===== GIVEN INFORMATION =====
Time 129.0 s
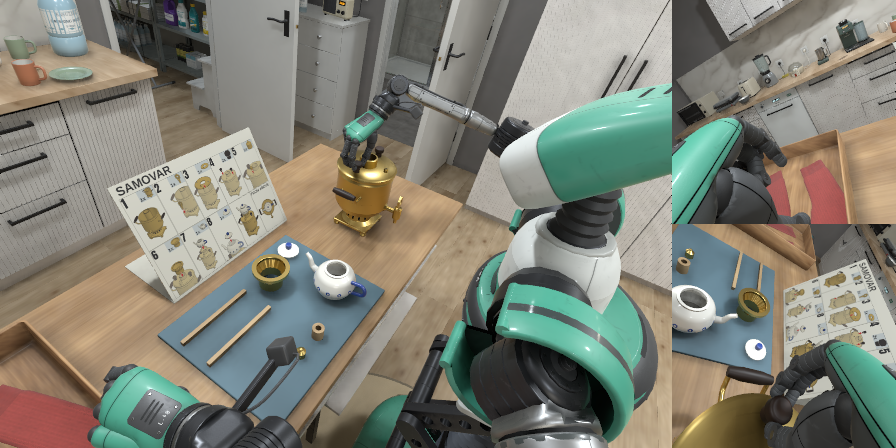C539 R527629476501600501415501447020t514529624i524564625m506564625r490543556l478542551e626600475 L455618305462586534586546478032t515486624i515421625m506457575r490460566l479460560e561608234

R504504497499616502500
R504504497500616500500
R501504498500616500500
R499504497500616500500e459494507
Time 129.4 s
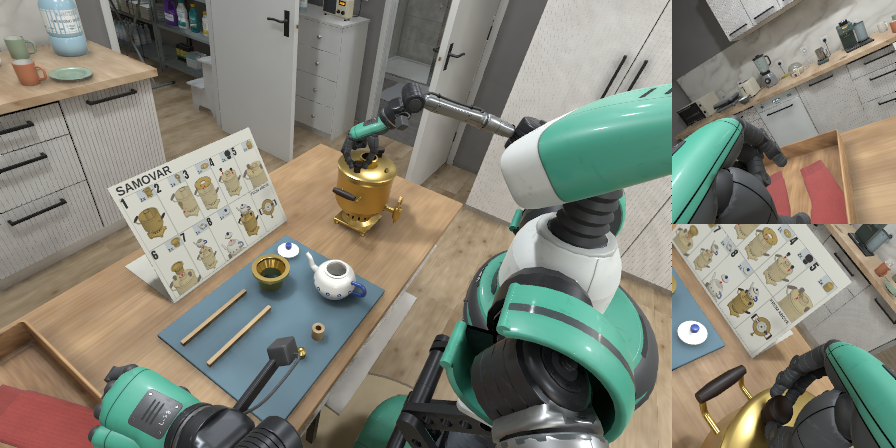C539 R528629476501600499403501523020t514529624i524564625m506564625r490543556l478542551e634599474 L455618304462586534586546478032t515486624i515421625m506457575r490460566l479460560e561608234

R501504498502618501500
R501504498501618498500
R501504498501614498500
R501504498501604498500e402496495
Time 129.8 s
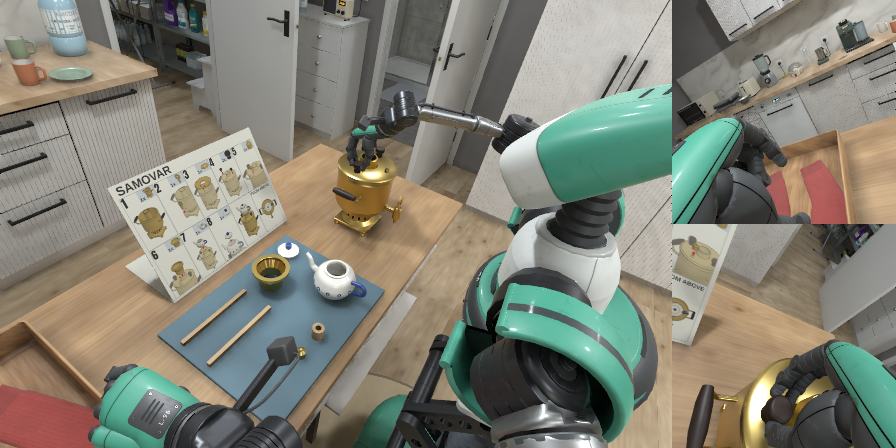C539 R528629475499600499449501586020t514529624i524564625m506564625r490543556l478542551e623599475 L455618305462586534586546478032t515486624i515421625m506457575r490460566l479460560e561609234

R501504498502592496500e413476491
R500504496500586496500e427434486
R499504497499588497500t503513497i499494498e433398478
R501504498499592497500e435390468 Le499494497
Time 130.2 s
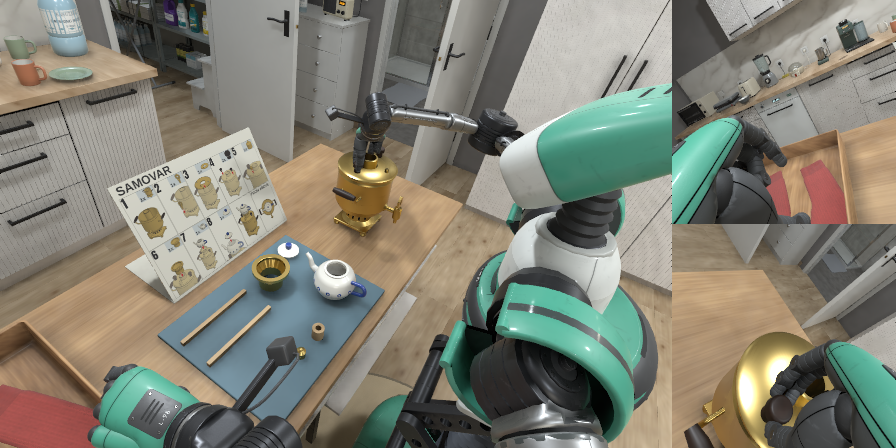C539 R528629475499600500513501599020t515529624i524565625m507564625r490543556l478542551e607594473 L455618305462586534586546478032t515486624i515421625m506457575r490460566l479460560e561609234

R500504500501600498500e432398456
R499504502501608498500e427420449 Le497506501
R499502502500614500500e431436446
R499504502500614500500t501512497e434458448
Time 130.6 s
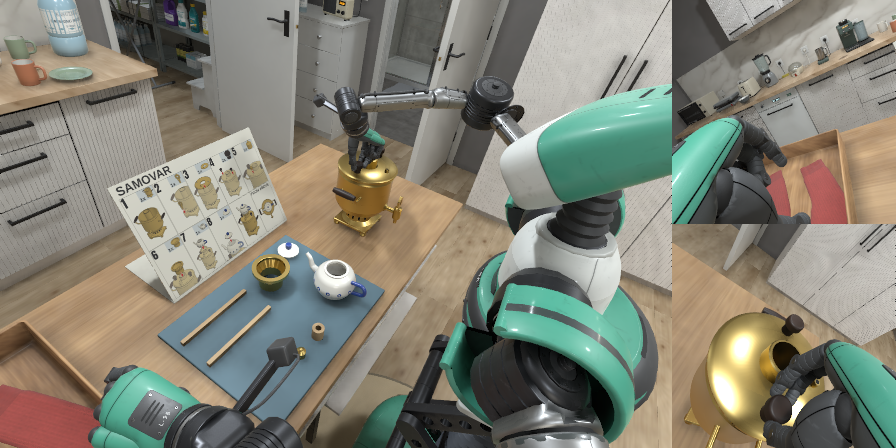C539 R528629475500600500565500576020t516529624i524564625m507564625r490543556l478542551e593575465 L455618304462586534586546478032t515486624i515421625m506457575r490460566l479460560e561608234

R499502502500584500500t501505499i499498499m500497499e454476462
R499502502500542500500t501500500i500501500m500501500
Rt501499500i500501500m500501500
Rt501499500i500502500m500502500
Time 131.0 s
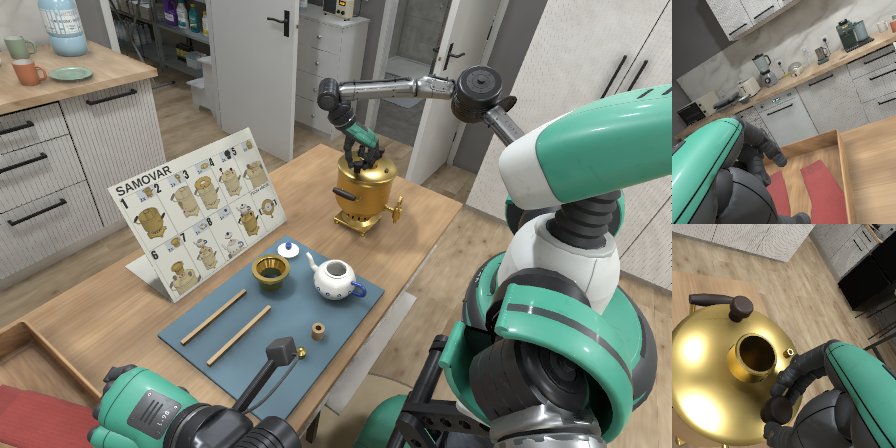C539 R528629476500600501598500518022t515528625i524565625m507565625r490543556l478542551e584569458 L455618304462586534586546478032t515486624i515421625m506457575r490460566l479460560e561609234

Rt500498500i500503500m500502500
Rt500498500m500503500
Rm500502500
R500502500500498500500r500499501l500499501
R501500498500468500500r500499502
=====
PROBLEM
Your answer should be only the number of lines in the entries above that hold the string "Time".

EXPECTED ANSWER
6